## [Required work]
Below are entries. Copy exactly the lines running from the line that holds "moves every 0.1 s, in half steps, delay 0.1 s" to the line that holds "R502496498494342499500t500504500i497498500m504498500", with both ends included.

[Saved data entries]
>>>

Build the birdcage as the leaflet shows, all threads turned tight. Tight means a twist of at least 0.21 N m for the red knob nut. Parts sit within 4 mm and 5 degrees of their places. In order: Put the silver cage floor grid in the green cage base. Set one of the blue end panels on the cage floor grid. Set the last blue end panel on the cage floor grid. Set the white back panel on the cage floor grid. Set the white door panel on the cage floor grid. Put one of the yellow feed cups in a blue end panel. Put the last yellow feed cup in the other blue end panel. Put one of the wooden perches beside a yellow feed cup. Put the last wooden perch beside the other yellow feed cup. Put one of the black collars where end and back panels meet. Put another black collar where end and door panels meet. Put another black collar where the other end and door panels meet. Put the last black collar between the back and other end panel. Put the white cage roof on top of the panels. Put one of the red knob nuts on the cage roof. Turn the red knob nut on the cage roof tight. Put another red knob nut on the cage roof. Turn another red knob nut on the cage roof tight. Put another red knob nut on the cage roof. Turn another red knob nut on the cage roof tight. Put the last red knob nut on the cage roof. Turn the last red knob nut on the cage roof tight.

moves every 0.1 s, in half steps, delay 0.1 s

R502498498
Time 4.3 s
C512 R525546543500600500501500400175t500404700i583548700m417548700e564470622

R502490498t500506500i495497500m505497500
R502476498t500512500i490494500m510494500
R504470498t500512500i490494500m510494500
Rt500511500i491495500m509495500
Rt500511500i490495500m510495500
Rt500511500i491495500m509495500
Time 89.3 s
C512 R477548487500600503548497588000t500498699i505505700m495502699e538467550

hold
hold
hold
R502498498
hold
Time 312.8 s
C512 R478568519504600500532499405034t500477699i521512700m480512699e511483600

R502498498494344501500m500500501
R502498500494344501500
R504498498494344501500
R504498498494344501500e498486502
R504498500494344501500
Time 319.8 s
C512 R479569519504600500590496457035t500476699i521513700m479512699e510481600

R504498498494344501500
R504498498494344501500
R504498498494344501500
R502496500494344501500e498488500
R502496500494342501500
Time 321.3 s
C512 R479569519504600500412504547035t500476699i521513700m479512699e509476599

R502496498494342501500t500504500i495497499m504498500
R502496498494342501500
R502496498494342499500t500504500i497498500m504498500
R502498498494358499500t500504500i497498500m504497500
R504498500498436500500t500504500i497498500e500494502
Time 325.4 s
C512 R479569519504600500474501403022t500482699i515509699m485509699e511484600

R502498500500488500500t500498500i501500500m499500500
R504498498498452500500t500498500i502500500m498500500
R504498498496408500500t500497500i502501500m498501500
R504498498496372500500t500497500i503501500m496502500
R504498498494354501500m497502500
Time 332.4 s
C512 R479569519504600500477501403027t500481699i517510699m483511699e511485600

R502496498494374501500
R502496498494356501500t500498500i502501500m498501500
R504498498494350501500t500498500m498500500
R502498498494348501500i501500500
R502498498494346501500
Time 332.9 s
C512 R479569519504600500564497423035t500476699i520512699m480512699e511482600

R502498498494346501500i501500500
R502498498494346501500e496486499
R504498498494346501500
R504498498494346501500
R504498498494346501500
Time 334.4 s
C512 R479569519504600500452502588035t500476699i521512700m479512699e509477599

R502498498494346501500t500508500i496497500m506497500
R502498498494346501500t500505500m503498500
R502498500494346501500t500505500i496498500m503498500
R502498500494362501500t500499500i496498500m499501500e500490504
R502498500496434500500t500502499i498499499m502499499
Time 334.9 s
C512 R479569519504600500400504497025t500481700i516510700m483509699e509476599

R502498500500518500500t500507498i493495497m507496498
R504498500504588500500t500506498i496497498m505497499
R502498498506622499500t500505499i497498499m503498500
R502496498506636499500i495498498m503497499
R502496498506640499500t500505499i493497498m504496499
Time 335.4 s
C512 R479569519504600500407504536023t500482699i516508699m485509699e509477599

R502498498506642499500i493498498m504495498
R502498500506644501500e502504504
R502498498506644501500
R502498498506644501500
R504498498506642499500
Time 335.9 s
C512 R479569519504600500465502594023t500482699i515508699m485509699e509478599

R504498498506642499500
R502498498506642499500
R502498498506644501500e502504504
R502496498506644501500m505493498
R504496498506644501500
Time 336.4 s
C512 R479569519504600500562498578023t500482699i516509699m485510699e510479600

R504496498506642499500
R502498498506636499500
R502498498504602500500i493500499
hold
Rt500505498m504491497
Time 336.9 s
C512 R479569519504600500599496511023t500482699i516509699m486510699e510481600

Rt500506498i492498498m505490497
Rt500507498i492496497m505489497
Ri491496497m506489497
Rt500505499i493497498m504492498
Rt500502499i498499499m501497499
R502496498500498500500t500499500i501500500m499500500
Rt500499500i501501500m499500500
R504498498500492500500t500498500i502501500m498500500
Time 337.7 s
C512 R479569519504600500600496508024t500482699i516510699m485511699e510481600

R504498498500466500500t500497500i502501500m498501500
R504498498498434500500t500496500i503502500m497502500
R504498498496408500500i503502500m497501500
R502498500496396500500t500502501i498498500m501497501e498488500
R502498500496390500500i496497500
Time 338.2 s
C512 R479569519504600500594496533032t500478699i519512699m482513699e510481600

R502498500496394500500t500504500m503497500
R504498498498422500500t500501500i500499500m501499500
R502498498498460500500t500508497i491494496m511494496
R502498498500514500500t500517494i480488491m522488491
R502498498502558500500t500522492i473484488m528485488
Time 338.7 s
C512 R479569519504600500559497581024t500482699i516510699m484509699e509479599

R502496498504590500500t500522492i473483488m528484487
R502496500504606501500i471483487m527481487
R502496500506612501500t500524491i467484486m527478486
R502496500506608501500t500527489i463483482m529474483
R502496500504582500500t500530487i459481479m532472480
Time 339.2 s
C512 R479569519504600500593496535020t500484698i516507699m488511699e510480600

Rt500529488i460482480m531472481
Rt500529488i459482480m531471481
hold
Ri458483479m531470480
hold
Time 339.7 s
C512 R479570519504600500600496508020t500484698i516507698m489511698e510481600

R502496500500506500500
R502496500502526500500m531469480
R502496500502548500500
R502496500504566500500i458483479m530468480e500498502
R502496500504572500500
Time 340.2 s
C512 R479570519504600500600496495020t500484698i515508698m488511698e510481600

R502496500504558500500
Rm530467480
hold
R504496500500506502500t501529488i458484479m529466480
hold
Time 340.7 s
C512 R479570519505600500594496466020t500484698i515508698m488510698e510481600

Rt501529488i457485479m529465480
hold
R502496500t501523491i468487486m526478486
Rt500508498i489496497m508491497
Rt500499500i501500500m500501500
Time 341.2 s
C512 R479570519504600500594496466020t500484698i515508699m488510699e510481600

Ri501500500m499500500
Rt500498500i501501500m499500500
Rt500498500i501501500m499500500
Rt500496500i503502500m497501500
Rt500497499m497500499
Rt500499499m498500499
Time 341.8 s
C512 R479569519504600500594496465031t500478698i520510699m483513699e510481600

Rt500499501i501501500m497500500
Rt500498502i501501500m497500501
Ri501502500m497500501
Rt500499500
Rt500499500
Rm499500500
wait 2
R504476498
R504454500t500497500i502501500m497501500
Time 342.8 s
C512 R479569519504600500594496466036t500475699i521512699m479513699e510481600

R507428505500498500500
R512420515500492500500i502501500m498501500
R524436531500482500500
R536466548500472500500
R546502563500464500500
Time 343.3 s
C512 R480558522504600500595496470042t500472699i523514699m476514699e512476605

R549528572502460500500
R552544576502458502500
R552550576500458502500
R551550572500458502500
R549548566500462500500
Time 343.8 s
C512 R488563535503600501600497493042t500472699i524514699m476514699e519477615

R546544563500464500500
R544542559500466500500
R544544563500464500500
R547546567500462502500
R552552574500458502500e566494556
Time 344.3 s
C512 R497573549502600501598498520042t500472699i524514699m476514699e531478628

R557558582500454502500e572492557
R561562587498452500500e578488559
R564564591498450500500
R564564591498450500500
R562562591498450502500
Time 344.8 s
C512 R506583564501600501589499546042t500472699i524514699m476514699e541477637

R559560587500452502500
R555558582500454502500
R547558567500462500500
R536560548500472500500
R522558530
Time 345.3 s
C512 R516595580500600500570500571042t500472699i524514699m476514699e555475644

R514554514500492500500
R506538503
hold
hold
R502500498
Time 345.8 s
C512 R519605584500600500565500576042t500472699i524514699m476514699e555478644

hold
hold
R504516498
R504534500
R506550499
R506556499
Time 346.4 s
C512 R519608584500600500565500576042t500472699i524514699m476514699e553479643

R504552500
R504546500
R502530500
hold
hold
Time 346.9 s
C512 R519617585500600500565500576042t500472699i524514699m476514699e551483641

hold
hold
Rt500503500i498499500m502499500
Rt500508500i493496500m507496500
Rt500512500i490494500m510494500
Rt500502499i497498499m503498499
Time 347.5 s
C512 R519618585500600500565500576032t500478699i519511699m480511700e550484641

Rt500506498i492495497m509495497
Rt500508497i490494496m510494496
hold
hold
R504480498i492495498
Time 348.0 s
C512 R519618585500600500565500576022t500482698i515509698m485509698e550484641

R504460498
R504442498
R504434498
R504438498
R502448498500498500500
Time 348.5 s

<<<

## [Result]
moves every 0.1 s, in half steps, delay 0.1 s

R502498498
Time 4.3 s
C512 R525546543500600500501500400175t500404700i583548700m417548700e564470622

R502490498t500506500i495497500m505497500
R502476498t500512500i490494500m510494500
R504470498t500512500i490494500m510494500
Rt500511500i491495500m509495500
Rt500511500i490495500m510495500
Rt500511500i491495500m509495500
Time 89.3 s
C512 R477548487500600503548497588000t500498699i505505700m495502699e538467550

hold
hold
hold
R502498498
hold
Time 312.8 s
C512 R478568519504600500532499405034t500477699i521512700m480512699e511483600

R502498498494344501500m500500501
R502498500494344501500
R504498498494344501500
R504498498494344501500e498486502
R504498500494344501500
Time 319.8 s
C512 R479569519504600500590496457035t500476699i521513700m479512699e510481600

R504498498494344501500
R504498498494344501500
R504498498494344501500
R502496500494344501500e498488500
R502496500494342501500
Time 321.3 s
C512 R479569519504600500412504547035t500476699i521513700m479512699e509476599

R502496498494342501500t500504500i495497499m504498500
R502496498494342501500
R502496498494342499500t500504500i497498500m504498500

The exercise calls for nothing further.